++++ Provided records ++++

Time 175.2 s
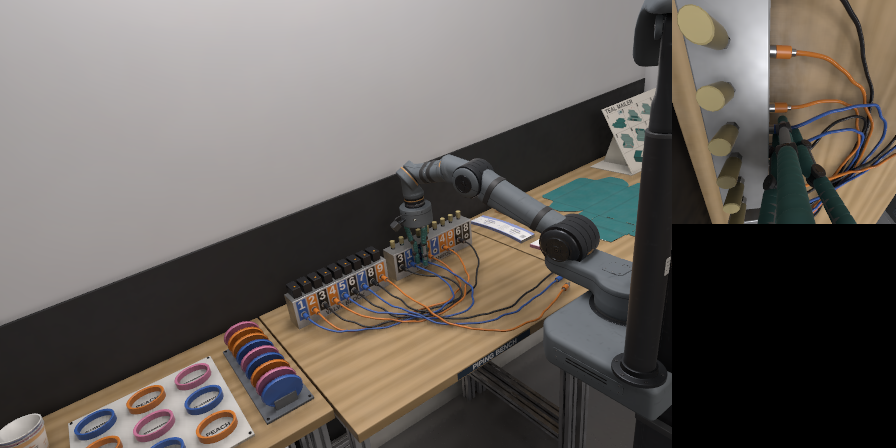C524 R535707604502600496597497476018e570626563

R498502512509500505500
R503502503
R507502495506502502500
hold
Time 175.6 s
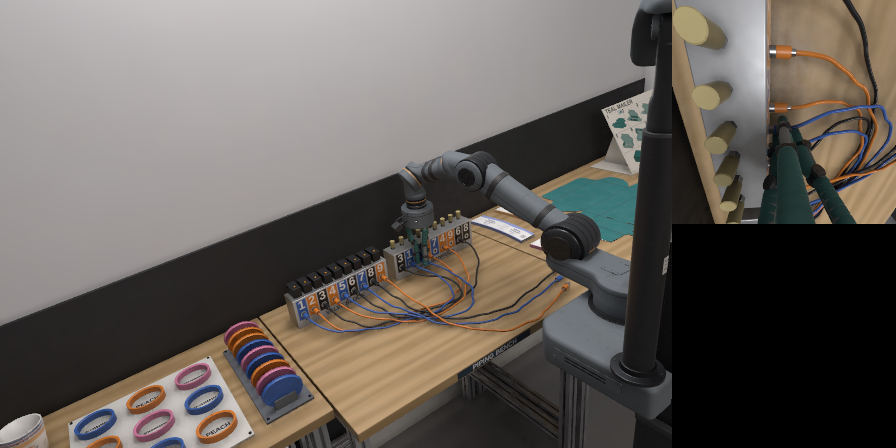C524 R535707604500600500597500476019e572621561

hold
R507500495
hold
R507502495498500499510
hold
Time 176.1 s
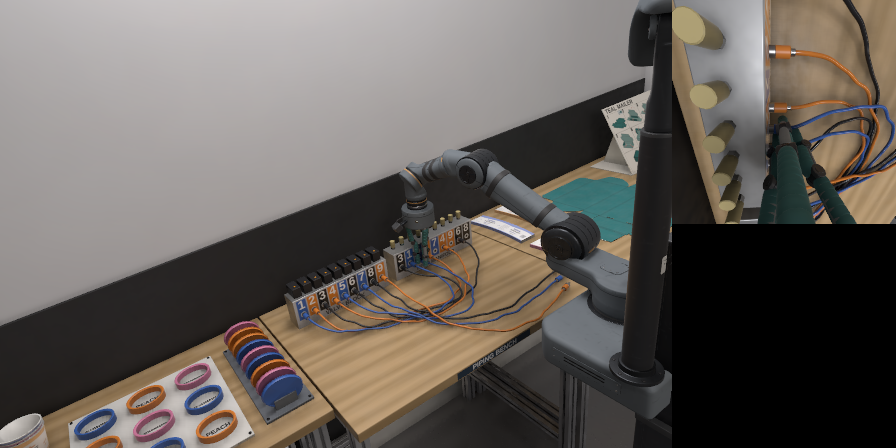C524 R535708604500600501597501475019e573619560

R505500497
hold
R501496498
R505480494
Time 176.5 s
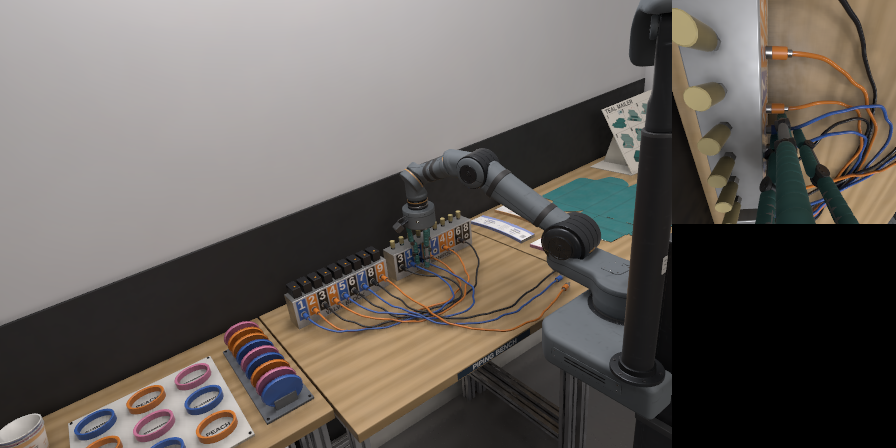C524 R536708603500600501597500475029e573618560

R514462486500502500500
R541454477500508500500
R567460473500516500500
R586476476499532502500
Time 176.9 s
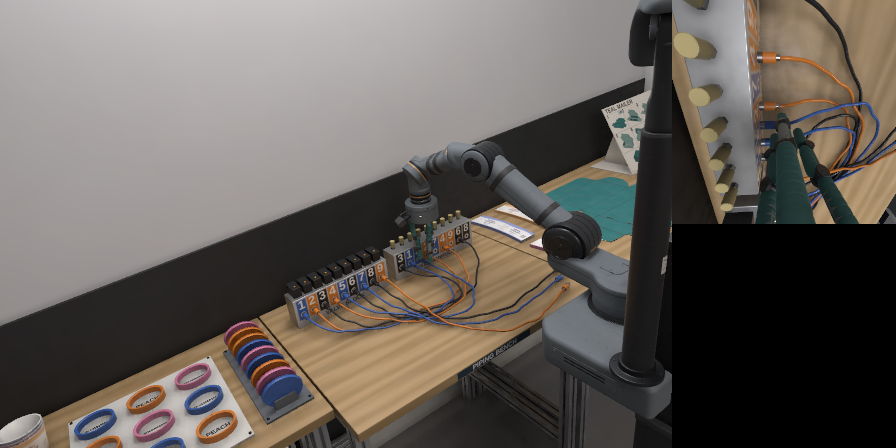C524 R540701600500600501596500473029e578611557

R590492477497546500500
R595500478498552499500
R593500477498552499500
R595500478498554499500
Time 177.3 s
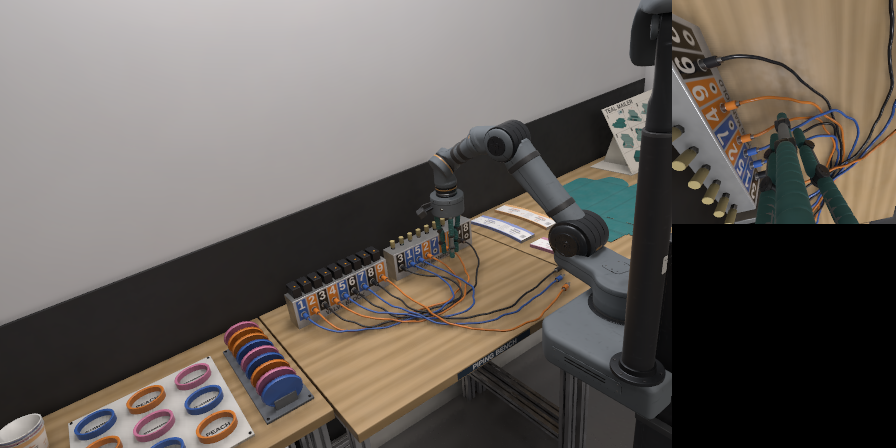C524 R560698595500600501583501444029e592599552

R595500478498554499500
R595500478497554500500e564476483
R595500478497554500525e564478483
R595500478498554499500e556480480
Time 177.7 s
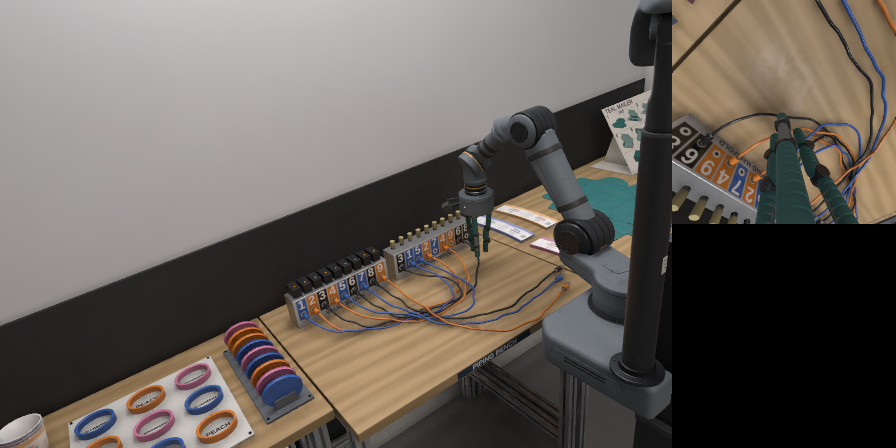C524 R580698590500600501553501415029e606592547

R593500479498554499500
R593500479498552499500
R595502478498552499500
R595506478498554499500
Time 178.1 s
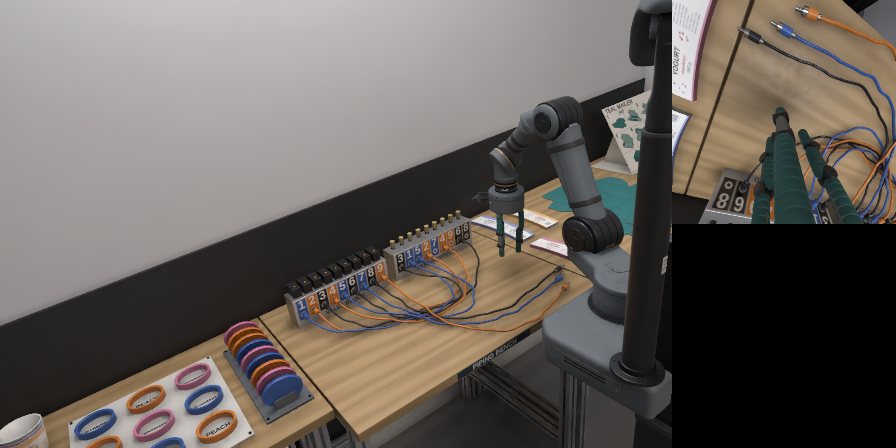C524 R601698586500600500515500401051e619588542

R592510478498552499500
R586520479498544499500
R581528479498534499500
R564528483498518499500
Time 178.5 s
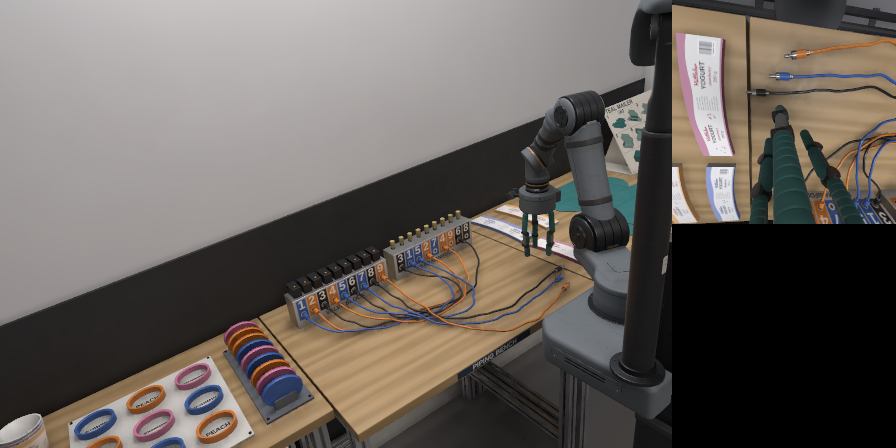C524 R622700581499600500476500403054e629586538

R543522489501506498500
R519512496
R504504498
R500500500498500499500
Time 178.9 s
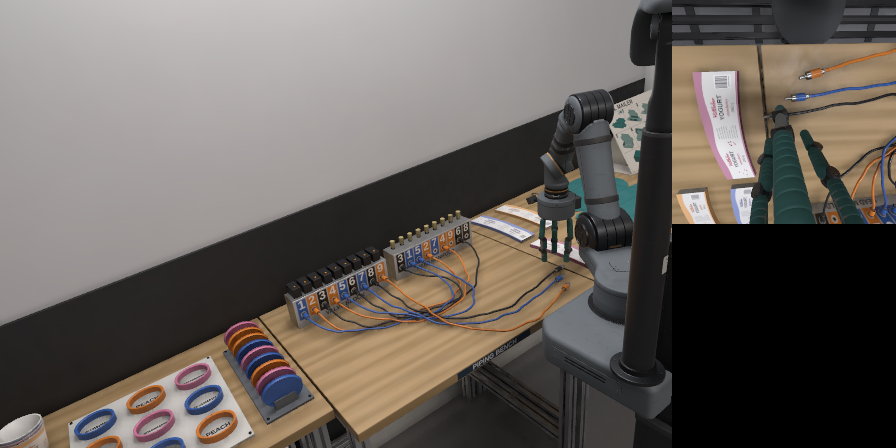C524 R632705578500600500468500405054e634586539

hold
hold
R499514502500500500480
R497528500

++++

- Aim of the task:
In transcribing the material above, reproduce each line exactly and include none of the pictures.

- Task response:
Time 175.2 s
C524 R535707604502600496597497476018e570626563

R498502512509500505500
R503502503
R507502495506502502500
hold
Time 175.6 s
C524 R535707604500600500597500476019e572621561

hold
R507500495
hold
R507502495498500499510
hold
Time 176.1 s
C524 R535708604500600501597501475019e573619560

R505500497
hold
R501496498
R505480494
Time 176.5 s
C524 R536708603500600501597500475029e573618560

R514462486500502500500
R541454477500508500500
R567460473500516500500
R586476476499532502500
Time 176.9 s
C524 R540701600500600501596500473029e578611557

R590492477497546500500
R595500478498552499500
R593500477498552499500
R595500478498554499500
Time 177.3 s
C524 R560698595500600501583501444029e592599552

R595500478498554499500
R595500478497554500500e564476483
R595500478497554500525e564478483
R595500478498554499500e556480480
Time 177.7 s
C524 R580698590500600501553501415029e606592547

R593500479498554499500
R593500479498552499500
R595502478498552499500
R595506478498554499500
Time 178.1 s
C524 R601698586500600500515500401051e619588542

R592510478498552499500
R586520479498544499500
R581528479498534499500
R564528483498518499500
Time 178.5 s
C524 R622700581499600500476500403054e629586538

R543522489501506498500
R519512496
R504504498
R500500500498500499500
Time 178.9 s
C524 R632705578500600500468500405054e634586539

hold
hold
R499514502500500500480
R497528500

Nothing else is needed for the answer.